Finalmente, a terceira função das capacidades dinâmicas, segundo Teece et al (1997) é relacionada com a tarefa de reconfiguração e combinação dos ativos de uma empresa, necessária para se alcançar eventuais transformações internas (AMIT & SCHOEMAKER, 1993). Porém, isso requer a busca constante de mercados e tecnologias, além da disposição em adotar melhores práticas.

Eisenhardt & Martin (2000) desenvolveram uma descrição semelhante às de Teece et al (1997) no que concerne as funções das capacidades dinâmicas. Para aqueles autores, as

mesmas possuem também três funções, a saber: (i) integração de recursos como, por exemplo, as rotinas de desenvolvimento de produtos, nas quais gerentes combinam suas diversas habilidades e funções para o desenvolvimento de novos produtos e serviços; (ii) reconfiguração de recursos internos das firmas. Neste caso, os gerentes fazem uso de cópias, transferências e recombinação de recursos na criação de novos produtos; e (iii) conquista e lançamento de novos recursos. Isto inclui a criação de novas rotinas e conhecimentos no interior de uma firma.

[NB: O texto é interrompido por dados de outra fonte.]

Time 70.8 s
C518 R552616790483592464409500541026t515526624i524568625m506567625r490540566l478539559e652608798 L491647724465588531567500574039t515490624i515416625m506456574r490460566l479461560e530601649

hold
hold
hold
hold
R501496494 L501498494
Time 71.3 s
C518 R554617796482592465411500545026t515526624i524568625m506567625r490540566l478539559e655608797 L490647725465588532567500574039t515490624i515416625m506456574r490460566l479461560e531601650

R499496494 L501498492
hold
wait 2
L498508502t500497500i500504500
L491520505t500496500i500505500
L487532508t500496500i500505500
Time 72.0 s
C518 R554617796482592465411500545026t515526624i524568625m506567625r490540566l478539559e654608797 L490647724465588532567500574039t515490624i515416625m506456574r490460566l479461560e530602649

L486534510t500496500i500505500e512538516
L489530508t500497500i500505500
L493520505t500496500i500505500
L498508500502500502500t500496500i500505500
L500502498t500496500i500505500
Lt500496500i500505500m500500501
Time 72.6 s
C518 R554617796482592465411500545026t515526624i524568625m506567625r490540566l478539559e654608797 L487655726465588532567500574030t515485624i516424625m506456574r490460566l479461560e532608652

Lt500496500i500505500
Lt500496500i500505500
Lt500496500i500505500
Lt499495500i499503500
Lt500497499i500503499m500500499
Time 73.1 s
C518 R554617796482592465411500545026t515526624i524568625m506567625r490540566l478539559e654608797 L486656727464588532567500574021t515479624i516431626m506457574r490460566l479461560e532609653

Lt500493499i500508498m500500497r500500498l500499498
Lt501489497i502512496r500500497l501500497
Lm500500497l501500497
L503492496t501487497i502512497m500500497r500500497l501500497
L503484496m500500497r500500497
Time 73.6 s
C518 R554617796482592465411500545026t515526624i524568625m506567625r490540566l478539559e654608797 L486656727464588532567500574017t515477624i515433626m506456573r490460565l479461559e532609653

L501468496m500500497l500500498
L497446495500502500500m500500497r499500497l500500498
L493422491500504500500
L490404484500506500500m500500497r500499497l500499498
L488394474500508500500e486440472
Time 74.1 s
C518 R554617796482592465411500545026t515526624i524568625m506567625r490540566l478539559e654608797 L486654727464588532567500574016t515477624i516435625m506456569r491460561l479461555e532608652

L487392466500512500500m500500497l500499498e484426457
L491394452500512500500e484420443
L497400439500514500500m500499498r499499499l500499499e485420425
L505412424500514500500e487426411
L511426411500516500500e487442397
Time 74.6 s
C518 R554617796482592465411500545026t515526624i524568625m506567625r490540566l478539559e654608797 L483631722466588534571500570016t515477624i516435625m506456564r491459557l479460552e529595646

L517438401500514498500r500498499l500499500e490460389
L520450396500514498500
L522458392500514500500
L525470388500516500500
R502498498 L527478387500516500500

Em suma, foi visto nesta seção a ênfase que a teoria das capacidades dinâmicas impõe à necessidade de renovação dos estoques de recursos organizacionais, obtida por meio das inovações, e o redimensionamento da importância relativa do mercado de atuação de uma empresa. Isto gera algumas convergências e divergências entre a teoria das capacidades dinâmicas e a abordagem da RBV. No Quadro 4, a seguir, são sumarizados alguns dos pontos de convergência e convergências entre estas duas correntes de pensamento em estratégia.

Quadro 4 – Comparações entre RBV e as capacidades dinâmicas

Dimensões RBV Capacidades dinâmicas

Unidade de análise

Estoques de recursos e competências específicas.

Processos e rotinas organizacionais; fluxos de recursos e competências específicas.

Concepção da firma

Conjunto estável de recursos, competências e capacidades.

Conjunto evolutivo de recursos, competências e capacidades.

Fonte da competitividade

Acesso privilegiado a recursos únicos e de difícil imitação.

Rotinas e processos organizacionais capazes de regenerar a base de recursos da firma.

Estratégia

Abordagem racional de "dentro para fora". Desenvolvimento e exploração de competências existentes

Interação entre competências e oportunidades do mercado.

Reconfiguração de competências e know-how.

Assim, em que pesem duas diferenças, as capacidades dinâmicas e a abordagem com base na RBV não podem ser vistas como correntes auto-excludentes em estratégia e competitividade. Muito ao contrário, elas são complementares entre si. Por isso, ambas são importantes para a formulação de estratégias que lidem com a competitividade das empresas e podem, como será examinado no Capítulo 5 desta dissertação, ser extrapoladas para os destino turísticos na qualidade de unidade de análise no lugar das firmas.